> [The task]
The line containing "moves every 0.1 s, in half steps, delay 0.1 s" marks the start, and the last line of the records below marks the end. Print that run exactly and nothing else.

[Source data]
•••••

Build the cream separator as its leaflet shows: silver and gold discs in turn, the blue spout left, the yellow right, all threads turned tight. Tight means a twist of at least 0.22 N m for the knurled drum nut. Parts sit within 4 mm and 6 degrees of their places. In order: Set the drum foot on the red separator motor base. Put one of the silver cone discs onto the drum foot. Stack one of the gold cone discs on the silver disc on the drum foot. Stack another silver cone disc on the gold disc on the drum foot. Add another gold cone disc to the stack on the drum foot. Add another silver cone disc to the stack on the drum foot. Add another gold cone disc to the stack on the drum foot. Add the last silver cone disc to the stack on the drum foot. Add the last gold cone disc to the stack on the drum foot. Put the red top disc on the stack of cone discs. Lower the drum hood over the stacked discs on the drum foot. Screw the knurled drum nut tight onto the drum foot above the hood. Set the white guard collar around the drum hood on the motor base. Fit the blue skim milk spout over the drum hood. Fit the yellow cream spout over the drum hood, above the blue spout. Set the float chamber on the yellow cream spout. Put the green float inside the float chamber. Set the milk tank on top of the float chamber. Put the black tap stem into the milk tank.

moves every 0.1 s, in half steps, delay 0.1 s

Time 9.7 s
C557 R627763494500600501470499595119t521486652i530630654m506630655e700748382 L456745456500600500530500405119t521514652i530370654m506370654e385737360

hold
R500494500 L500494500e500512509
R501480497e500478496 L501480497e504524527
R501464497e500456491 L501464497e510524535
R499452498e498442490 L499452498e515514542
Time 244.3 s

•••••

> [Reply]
moves every 0.1 s, in half steps, delay 0.1 s

Time 9.7 s
C557 R627763494500600501470499595119t521486652i530630654m506630655e700748382 L456745456500600500530500405119t521514652i530370654m506370654e385737360

hold
R500494500 L500494500e500512509
R501480497e500478496 L501480497e504524527
R501464497e500456491 L501464497e510524535
R499452498e498442490 L499452498e515514542
Time 244.3 s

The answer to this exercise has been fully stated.